Laissez-faire policies reflect the political ascendency of capitalist
interests. "Laissez faire" is French for "leave alone", and under this
philosophy governments tend to "leave the economy alone" to be run by
private capital. What this inevitably means in practice is that economic
power becomes concentrated in ultra-large corporations and banks. The late
nineteenth century is sometimes referred to the "robber baron" era, and
then, as now, capitalist interests dominated government policy in leading
Western nations(2). It was a time of child-labor exploitation, dire poverty,
boom-and-bust economic cycles, powerful monopolies, and widespread
government corruption. John D. Rockefeller, founder of Standard Oil and a
typical "robber baron" industrialist, bragged about how many state Governors
he had "in his pocket".

The robber-baron era was a peak of capitalist political power in the West. A
grass-roots political counter-movement arose in the form of local and
international labor organizations, socialist movements, and reform
campaigns.(3). Western governments were gradually forced to respond to these
mass movements. The ascendency of capitalist political power was undermined,
and over time Western governments came to represent a balance of popular and
corporate interests.

Anti-trust legislation, regulation of industry and banking, social-welfare
programs, labor-rights legislation -- these all arose during the twentieth
century out of popular opposition to the abuses of capitalism and corporate
power. In America there was the "New Deal" and a "Social Security" pension
program. Economic policies in the postwar (post-1945) era brought high
employment and widespread prosperity. In Britain and Europe there were
extensive postwar social programs, including free health care, housing
assistance, and government operation of transport and utilities. Western
prosperity seemed to climb ever-upward, and the prosperity was being shared
by large segments of the population.

In the postwar era it seemed that capitalist and popular interests had
achieved a mutually beneficial political arrangement in the West. But at the
crest of Western popular prosperity and well being, in the sixties and
seventies, massive movements arose against what was then called "the
establishment". The civil-rights, anti-war, and environmental movements
gained strength and achieved political potency. US President Nixon was
forced to resign in disgrace, partly because of an incident at Watergate,
but mostly because of years of pent-up popular disgust at his policies.

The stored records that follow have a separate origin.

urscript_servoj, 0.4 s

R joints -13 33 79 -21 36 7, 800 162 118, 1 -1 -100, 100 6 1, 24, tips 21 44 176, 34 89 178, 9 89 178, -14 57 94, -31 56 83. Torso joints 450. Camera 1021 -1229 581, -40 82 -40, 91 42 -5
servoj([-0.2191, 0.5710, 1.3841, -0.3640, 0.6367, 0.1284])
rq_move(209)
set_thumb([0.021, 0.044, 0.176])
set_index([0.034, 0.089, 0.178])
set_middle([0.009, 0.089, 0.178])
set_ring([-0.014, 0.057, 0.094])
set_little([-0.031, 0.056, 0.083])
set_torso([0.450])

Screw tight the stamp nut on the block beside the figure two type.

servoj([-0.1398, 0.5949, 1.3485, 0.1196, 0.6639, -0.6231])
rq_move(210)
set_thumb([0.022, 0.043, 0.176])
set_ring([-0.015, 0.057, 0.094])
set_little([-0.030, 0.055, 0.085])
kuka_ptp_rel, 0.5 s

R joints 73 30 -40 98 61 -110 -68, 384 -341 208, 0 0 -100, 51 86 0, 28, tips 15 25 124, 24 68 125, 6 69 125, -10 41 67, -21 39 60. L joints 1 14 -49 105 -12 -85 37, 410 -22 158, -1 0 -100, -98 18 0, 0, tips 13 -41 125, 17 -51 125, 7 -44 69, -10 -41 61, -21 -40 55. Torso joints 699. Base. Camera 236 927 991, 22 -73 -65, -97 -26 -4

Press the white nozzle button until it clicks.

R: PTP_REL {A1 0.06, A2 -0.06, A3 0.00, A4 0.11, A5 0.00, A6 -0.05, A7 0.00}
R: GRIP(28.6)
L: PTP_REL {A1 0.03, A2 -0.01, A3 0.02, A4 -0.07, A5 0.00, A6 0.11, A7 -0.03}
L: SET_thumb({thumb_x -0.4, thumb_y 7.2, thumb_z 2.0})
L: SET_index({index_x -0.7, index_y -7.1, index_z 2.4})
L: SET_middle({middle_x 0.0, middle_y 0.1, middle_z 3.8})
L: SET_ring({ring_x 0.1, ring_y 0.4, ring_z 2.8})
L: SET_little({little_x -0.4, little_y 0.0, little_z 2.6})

The seventies were a time of what Americans call "liberal" power, with
progressive Democrats in control in Washington, a Freedom of Information Act
stripping away state secrecy, and an Environmental Protection Agency curbing
corporate abuses. The Governor of the most populous state, California's
Jerry Brown, talked about an "era of limits", and an end to unrestrained
growth. Similar forces were afoot in Europe and Britain. Prosperous Western
populations were asserting themselves on a broad front, apparently not
satisfied with their postwar economic gains. The saying, "Give them an inch
and they take a mile", must have occurred to many leaders in the corporate

Then in 1980, with the successful campaigns of Ronald Reagan in the US, and
Margaret Thatcher in Britain, a momentous counter-revolution was launched, a
bold resurgence of laissez-faire ideology. This well-orchestrated replay of
the robber-baron era was called a conservative revolution in the US, while
in Europe it was called the neoliberal revolution. The revolution spread to
the rest of the West, and beyond. It has now become the heart of the
globalization project, and the shared agenda of all leading Western
political parties.

Suddenly, in an orwellian switch of rhetoric, it was government officials
themselves who talked about government being "too big". The history of the
previous century was forgotten, along with the reasons why social programs
and regulation had been introduced in the first place. All the credit for
existing prosperity was given to capitalism, now referred to fondly as "the
efficient private sector". The regulation and social reforms which had made
capitalism bearable were re-defined as "government interference". "Reform"
came to mean the dismantlement of reform.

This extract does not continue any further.